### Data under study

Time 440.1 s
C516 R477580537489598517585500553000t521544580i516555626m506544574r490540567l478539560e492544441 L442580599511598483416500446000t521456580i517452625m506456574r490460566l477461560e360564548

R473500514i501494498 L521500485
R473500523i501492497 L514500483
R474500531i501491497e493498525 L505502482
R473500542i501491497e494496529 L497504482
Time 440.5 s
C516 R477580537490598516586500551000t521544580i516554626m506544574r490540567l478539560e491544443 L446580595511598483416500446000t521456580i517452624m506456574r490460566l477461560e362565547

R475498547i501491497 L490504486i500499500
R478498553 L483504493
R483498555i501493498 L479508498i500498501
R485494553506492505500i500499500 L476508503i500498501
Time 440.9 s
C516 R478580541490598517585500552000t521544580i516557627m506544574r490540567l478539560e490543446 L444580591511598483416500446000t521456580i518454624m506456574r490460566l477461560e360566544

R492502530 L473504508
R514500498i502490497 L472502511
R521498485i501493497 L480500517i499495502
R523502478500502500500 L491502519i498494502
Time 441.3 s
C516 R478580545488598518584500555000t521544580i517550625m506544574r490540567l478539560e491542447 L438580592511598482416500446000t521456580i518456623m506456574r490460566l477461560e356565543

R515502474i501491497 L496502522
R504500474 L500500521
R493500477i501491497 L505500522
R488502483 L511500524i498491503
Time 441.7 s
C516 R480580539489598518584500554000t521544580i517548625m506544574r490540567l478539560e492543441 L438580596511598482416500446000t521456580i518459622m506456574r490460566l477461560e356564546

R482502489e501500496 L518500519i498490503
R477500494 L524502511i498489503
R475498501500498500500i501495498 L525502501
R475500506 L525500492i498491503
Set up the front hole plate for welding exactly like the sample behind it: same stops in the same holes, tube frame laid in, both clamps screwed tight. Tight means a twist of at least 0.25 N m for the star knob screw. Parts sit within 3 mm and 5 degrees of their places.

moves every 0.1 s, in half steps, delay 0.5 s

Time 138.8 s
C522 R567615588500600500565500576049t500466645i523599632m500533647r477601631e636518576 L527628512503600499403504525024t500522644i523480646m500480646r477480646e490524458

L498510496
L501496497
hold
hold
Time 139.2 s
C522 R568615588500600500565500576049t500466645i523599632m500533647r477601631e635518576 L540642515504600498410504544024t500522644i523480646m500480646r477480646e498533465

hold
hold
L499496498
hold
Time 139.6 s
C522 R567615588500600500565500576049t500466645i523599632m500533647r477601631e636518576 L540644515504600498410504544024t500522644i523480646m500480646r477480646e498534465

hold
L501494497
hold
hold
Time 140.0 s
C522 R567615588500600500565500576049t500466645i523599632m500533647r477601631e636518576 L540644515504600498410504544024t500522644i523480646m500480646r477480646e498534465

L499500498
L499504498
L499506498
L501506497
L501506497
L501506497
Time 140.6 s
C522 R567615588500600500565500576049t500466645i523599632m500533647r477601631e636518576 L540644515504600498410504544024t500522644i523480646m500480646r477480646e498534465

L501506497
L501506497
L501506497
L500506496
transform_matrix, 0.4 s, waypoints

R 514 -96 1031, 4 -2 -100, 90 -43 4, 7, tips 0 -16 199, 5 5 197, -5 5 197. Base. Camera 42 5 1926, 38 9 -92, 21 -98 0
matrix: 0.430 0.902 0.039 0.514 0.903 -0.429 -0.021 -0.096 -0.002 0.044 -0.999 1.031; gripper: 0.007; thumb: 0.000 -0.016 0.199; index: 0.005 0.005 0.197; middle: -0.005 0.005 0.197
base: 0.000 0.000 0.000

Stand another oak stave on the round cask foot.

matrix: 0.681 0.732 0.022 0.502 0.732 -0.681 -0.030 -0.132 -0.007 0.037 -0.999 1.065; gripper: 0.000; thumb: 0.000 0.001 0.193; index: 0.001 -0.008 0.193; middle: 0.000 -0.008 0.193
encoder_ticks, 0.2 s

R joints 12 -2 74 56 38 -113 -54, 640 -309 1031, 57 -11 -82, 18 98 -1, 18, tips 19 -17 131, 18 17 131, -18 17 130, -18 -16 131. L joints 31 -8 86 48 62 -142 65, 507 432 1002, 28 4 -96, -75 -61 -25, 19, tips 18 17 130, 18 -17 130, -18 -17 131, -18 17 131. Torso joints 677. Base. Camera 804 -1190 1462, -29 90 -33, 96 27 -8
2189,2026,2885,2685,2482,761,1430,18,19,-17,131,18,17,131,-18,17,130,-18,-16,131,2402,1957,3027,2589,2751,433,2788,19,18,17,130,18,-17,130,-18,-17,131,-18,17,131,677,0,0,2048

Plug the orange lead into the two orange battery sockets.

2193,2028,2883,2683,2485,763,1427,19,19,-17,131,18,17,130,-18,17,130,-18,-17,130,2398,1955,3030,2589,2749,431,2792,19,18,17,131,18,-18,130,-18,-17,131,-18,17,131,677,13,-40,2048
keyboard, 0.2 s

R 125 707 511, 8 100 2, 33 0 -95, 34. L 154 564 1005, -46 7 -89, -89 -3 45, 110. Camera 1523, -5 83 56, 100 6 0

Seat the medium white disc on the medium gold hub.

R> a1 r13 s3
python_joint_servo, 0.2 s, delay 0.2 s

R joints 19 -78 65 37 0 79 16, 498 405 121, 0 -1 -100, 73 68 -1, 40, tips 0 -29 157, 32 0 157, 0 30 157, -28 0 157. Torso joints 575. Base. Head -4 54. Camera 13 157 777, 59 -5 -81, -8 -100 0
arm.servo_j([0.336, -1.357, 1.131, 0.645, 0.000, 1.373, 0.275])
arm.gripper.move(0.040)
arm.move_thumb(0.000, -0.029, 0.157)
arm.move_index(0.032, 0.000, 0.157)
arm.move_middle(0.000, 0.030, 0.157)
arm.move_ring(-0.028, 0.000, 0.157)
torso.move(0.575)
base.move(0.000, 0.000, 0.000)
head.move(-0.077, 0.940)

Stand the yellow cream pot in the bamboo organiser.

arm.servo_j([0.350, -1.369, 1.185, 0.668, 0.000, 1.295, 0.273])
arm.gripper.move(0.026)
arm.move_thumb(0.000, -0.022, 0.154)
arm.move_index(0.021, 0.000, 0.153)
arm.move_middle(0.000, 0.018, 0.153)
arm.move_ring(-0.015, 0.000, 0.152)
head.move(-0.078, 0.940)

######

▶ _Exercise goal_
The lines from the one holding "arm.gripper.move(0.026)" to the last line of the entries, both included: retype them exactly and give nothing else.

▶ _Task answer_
arm.gripper.move(0.026)
arm.move_thumb(0.000, -0.022, 0.154)
arm.move_index(0.021, 0.000, 0.153)
arm.move_middle(0.000, 0.018, 0.153)
arm.move_ring(-0.015, 0.000, 0.152)
head.move(-0.078, 0.940)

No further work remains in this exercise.